Agora Magalhães estuda hebraico e história judaica com o rabino. “Outro dia uma pessoa me entrevistou em uma pesquisa e perguntou a minha religião. Eu disse a ele que sou judeu. As coisas parecem fazer mais sentido para mim agora.”

Reconhecimento

Embora a tradicional comunidade judaica no Brasil tenha demorado a aceitar os cristãos-novos, o trabalho de Ventura está ganhando reconhecimento internacional.
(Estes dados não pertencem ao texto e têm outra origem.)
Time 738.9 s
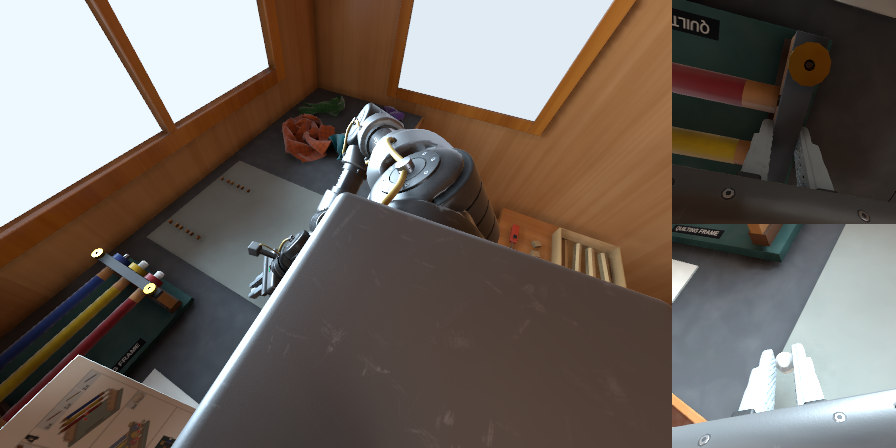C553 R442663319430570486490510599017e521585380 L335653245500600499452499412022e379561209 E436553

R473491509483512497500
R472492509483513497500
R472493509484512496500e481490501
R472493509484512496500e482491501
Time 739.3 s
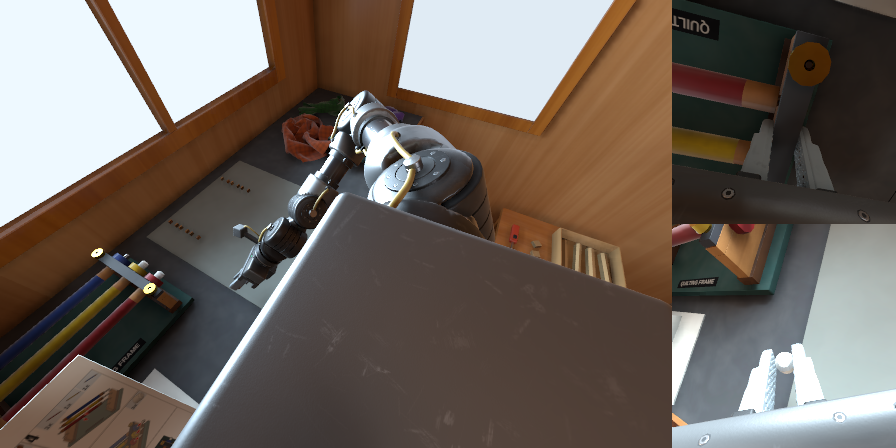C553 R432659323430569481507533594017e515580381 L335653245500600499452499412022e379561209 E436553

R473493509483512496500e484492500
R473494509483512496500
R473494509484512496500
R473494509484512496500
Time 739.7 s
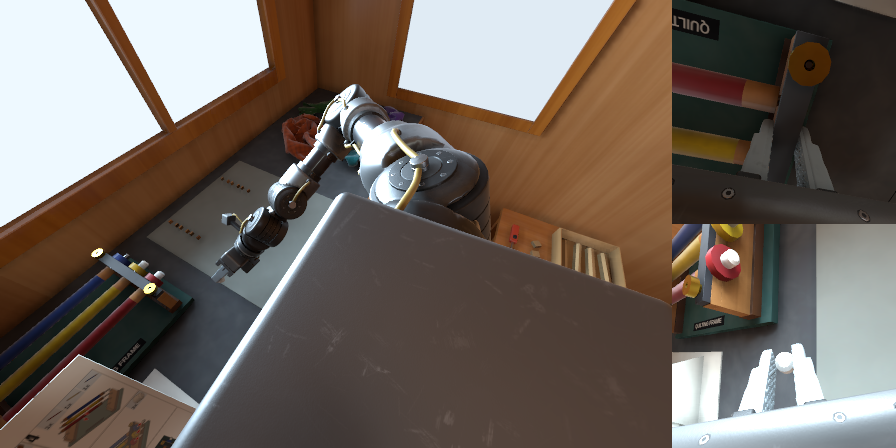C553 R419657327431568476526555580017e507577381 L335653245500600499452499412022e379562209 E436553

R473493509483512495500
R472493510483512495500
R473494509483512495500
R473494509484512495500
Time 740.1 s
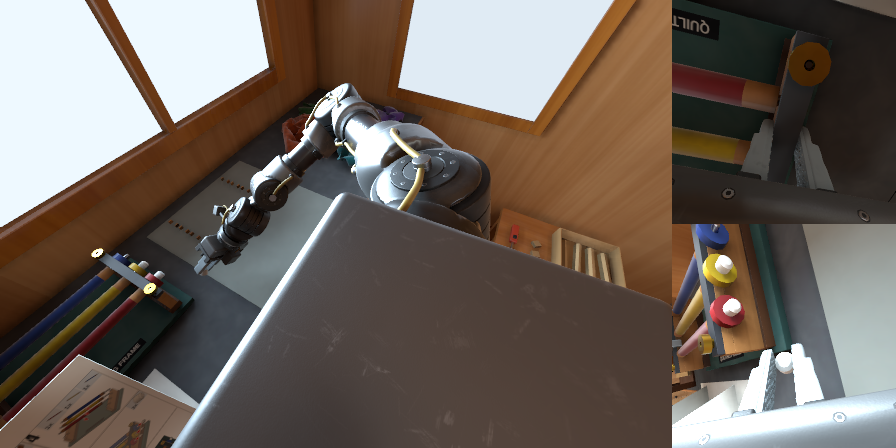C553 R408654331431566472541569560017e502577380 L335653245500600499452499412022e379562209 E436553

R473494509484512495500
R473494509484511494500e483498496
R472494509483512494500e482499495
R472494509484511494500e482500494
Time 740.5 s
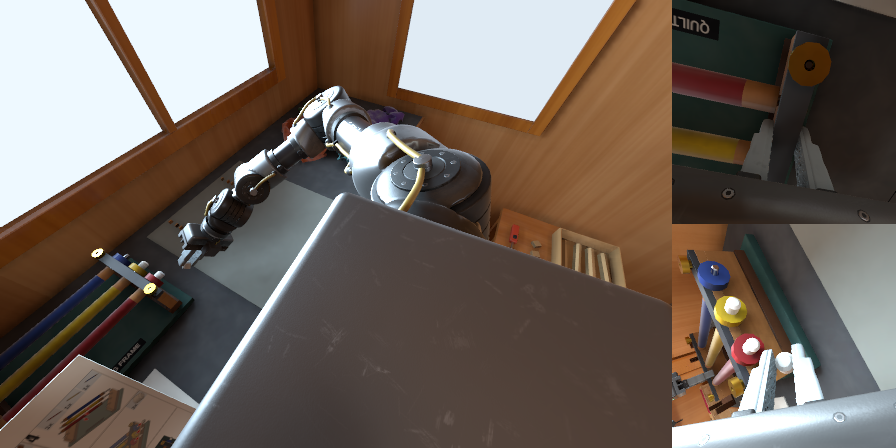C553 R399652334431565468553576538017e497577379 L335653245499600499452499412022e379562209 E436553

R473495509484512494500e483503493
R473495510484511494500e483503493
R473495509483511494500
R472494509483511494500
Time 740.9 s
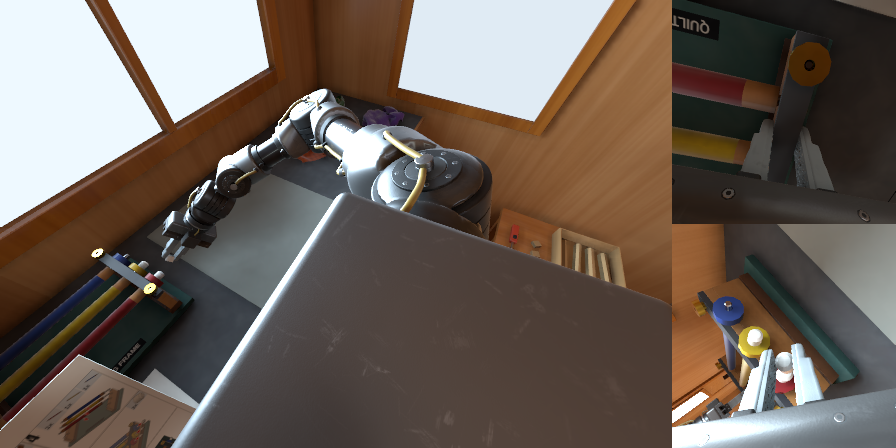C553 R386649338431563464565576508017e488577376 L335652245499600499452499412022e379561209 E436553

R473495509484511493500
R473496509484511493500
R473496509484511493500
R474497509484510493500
Em Israel, o chefe da corte rabínica de Jerusalém, rabino Eliyahu Abergel, endossou seu processo de conversão como válido de acordo com as leis judaicas e disse que sua obra é o cumprimento da profecia de Isaías sobre o eventual retorno dos judeus a Israel. Dez membros da sinagoga de Ventura estudam em yeshivas em Israel.

Uri Blankfeld, coordenador internacional do Instituto de Estudos Sefardi e Anusim do Colégio Acadêmico de Netanya, em Israel, disse que sua organização localizou cerca de 60 comunidades judaicas no Brasil.

“Essas comunidades que detectamos são organizadas em torno dos preceitos judaicos, com frequência regular ao Shabat e às festividades religiosas. Mas o número de descendentes no país é imenso”, afirmou.

No final do ano passado, Ventura e um jovem de sua sinagoga viajaram para Nova York para participar de uma comemoração do 365º aniversário da Congregação Shearith Israel. O rabino que oficiou a cerimônia disse ao jovem brasileiro em seu discurso de abertura: “Lamentamos ter deixado você para trás. O que importa é que você finalmente nos encontrou”.

Depois de séculos perdidos, os Bnei Anusim estão prontos para dar sua contribuição única à comunidade judaica internacional.

“Eu disse a eles que deveriam se orgulhar”, disse o rabino Ventura. “Eu os considero os grandes heróis do mundo judeu hoje em dia.”